Als wir endlich im richtigen Krankenhaus ankommen, sind wir irritiert. Denn was kann man von einem Krankenhaus erwarten, das aus drei Knusperhäuschen besteht? So sieht doch keine Spezialklinik aus! Wo die Aufnahmestation neben dem Krankenhausbistro liegt. Wo man so freundlich begrüßt wird, als checke man in ein Hotel ein. Grundgütiger, bitte mach, dass hier Menschen arbeiten, die in Chicago, Tokio und London studiert haben, dann verspreche ich, an dich zu glauben, murmle ich. Kann es ausgerechnet in der Mark Brandenburg international anerkannte Lungenspezialisten geben? Wieder spreche ich meinem Vater Mut zu: Schau mal, Papa, wie übersichtlich, und wie gemächlich und würdevoll der Arzt eben über den Rasen schritt. Und innerlich denke ich, ein Arzt, der nicht rennt, ist doch kein Arzt, das weiß ja nun wirklich jeder. Das sind hundertprozentig Ärzte aus dem Osten, na ja, vielleicht hat man Glück und gerät an eine ungarische Koryphäe, hoffe ich. Die Frau in der Aufnahme fragt: Was haben Sie denn da an der Stirn? Nichts, sagt mein Vater. Soll ich mal schauen, ob ich ein Pflaster habe? Ach was, sagt mein Vater, hier gibt es sicher schlimmere Fälle als mich. Das hoffe ich sehr für Sie, sagt die Frau, und lächelt ihm freundlich zu. Hoffnung muss man immer haben, sagt mein Vater. Das sehe ich genauso, flirtet sie zurück. Sie bittet meinen Vater um eine Telefonnummer für »dringende Fälle«. Er diktiert ihr seine Telefonnummer. Ich schaue ihn an und kläre ihn auf: Papa, die Frau meint das anders, es geht darum, dass man jemanden aus deiner Familie erreichen kann, falls mal etwas sein sollte. Ach so, sagt mein Vater und fällt gleich in sich zusammen. Das war es. Der kurze Flirt ist vorbei, als ich meine Handynummer, meinen Namen und meinen Verwandtschaftsgrad angebe. Sollte mein Vater sterben, werde ich diesen Tag nicht vergessen, der Tag als ich ihn verletzte, nicht im Sinne von »Gefühl kaputt«, sondern im physischen Sinne, der Tag, als das Krankenhaus mich um meine Telefonnummer für dringende Fälle bat, wobei man sich den Plural hätte sparen können, denn ein Mensch stirbt nur einmal im Leben. An diesem Märztag, der mit einem türkischen Lied begann, in dem jemand von Wolken sang, die ein wenig am Himmel spazieren, ging ich mit meinem Vater und seiner blutenden Stirn ins Krankenhaus. Dank seiner fehlenden Abwehrspannung erreichten wir das Ziel.

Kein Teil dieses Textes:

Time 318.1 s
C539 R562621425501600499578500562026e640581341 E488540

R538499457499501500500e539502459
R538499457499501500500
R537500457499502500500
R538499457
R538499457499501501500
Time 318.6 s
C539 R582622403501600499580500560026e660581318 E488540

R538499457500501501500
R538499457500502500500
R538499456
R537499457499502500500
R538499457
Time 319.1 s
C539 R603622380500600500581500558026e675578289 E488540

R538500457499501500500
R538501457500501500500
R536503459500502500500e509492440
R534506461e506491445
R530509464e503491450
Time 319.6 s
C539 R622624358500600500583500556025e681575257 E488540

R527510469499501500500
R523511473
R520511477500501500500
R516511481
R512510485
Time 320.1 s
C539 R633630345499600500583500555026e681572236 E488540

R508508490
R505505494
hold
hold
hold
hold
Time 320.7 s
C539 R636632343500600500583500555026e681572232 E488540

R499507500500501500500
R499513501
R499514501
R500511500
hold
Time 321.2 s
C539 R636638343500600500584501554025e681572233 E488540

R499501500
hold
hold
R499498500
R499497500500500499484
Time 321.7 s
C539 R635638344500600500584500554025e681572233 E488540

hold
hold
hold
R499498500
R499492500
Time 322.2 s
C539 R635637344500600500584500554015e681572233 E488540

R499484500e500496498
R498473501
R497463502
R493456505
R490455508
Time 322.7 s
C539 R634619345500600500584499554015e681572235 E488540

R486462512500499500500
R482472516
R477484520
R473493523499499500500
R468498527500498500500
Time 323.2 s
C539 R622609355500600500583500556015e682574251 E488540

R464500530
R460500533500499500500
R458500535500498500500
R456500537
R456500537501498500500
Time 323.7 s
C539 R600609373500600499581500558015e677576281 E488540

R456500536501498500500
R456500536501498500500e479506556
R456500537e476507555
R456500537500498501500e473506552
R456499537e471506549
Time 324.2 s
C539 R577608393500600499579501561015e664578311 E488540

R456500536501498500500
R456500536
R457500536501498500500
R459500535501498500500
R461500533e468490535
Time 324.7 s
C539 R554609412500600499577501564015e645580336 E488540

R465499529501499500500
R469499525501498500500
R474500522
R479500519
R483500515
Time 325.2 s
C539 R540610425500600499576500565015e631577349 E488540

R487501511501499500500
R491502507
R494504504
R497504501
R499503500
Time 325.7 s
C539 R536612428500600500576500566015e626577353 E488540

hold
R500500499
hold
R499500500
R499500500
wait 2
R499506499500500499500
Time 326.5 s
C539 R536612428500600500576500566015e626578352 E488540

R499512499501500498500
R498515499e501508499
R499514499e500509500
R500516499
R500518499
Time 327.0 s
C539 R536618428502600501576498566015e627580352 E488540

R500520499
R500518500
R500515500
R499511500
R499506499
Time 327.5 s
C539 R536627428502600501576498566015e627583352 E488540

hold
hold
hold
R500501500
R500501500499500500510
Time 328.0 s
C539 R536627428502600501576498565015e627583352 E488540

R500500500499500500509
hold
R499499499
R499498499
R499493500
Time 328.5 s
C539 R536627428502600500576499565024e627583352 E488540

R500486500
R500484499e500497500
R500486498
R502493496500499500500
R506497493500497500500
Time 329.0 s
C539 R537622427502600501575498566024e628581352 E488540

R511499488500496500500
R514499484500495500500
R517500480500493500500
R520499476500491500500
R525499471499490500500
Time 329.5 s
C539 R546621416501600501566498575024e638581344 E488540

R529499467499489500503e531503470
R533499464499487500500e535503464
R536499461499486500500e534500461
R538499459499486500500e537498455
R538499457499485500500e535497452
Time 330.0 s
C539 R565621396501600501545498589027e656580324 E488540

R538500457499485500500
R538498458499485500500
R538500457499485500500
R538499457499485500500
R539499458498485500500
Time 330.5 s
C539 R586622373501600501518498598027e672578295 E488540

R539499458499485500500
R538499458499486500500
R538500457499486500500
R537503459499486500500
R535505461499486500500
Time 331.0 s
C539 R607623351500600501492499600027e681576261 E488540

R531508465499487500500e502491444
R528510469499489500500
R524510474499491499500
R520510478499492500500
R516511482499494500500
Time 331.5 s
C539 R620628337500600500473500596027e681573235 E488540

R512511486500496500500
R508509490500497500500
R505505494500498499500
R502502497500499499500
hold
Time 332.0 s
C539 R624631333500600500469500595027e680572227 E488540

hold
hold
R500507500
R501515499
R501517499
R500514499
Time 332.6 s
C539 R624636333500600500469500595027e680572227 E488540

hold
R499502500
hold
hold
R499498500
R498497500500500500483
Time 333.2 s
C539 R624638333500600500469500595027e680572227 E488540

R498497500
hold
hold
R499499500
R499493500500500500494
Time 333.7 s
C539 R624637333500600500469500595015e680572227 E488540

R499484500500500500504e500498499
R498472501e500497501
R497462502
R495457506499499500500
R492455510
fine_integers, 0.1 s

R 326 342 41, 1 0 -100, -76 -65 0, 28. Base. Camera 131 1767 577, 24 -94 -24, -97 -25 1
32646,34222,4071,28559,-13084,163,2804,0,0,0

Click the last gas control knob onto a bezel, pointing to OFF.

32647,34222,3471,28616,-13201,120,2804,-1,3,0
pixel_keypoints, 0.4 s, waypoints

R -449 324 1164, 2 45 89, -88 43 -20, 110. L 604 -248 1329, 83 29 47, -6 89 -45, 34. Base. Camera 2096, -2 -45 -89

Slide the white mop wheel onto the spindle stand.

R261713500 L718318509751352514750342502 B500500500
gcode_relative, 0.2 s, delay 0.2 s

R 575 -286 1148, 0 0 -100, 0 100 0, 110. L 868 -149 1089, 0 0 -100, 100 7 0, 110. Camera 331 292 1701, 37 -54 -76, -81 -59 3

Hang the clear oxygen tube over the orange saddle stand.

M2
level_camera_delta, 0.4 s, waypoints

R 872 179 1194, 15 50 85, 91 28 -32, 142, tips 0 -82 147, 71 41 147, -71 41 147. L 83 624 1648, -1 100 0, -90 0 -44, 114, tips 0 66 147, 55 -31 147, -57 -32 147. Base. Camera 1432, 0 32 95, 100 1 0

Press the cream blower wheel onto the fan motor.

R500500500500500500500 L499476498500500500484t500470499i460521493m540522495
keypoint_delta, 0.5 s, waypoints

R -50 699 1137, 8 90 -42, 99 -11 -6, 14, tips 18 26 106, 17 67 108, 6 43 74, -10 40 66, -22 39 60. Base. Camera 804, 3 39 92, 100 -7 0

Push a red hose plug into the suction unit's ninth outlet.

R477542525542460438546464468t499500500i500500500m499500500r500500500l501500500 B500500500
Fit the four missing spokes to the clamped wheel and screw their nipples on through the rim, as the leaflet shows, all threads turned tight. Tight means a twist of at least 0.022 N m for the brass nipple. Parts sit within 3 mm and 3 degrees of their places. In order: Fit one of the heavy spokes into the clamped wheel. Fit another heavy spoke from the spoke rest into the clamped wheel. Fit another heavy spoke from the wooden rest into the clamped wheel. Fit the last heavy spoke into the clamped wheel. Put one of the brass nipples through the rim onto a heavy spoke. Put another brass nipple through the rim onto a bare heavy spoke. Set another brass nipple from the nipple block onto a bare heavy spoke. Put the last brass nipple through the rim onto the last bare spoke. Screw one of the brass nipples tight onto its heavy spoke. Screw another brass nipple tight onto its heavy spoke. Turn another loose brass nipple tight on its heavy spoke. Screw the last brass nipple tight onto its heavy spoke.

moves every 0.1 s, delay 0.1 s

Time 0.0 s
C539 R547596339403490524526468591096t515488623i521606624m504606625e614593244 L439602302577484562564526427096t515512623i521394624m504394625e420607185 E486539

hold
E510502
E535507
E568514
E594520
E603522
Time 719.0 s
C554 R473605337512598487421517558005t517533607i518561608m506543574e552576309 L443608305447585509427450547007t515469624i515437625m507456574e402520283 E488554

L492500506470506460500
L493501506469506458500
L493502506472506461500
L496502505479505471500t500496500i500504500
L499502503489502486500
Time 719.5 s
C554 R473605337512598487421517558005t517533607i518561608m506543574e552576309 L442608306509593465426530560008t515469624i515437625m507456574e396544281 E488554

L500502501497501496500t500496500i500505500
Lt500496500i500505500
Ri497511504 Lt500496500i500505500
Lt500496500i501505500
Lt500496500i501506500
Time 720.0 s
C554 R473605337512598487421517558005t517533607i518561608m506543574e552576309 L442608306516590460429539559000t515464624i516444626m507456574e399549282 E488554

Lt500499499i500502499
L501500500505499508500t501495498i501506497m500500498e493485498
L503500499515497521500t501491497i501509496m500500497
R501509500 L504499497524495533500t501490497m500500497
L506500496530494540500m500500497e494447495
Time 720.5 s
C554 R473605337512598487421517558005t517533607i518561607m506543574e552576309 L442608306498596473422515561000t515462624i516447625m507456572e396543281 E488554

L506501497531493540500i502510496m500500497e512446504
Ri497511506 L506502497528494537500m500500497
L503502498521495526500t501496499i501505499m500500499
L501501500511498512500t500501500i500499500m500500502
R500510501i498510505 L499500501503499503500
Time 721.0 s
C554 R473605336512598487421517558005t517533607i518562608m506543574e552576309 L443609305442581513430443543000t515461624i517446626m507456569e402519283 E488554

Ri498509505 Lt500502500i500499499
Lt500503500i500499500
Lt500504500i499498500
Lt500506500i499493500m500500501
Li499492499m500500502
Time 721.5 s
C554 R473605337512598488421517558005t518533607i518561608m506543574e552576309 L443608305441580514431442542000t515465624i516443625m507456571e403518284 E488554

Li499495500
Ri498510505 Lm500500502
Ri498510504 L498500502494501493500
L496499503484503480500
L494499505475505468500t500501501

Ich begleite meinen Vater in das erste Krankenzimmer seines Lebens. Seine Tasche trägt er selbst. Wir rechnen mit maximal drei Tagen Aufenthalt. Er solle sich, so befahl es die Krankenschwester, in seinem Zimmer aufhalten und den Arm freimachen, damit der Arzt sofort die Kanüle legen könne. Wir gehen davon aus, dass es sich um Minuten handelt. Wir beeilen uns. Mein Vater legt die Tasche neben das Bett, macht den Arm frei und setzt sich auf die Bettkante. Die erste Stunde, es ist noch Vormittag, sitzt er reglos da. Die zweite Stunde, ich habe ihm die ganze Zeit zugeredet, lehnt er seinen Kopf wenigstens aufs Kissen. Am Mittag sitzt er immer noch da. Der Kopf liegt am äußersten Zipfel des Kissens. Die Schuhe hat er immerhin ausgezogen, manchmal hebt er das Bein und legt es kurz auf dem Bett ab, um es sofort wieder von der Bettkante baumeln zu lassen. Es ist wie ein Wettkampf. Nicht liegen wollen. Nicht ankommen.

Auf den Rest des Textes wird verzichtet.